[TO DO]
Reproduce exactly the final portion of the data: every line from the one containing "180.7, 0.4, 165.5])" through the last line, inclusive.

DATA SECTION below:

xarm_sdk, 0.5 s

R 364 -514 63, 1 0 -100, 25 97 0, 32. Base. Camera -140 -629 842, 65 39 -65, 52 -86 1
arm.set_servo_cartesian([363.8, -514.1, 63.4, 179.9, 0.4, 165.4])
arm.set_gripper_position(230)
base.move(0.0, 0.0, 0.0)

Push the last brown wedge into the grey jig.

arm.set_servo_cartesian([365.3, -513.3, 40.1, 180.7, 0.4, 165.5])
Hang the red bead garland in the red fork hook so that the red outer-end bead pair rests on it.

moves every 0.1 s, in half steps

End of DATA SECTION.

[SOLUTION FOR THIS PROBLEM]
arm.set_servo_cartesian([365.3, -513.3, 40.1, 180.7, 0.4, 165.5])
Hang the red bead garland in the red fork hook so that the red outer-end bead pair rests on it.

moves every 0.1 s, in half steps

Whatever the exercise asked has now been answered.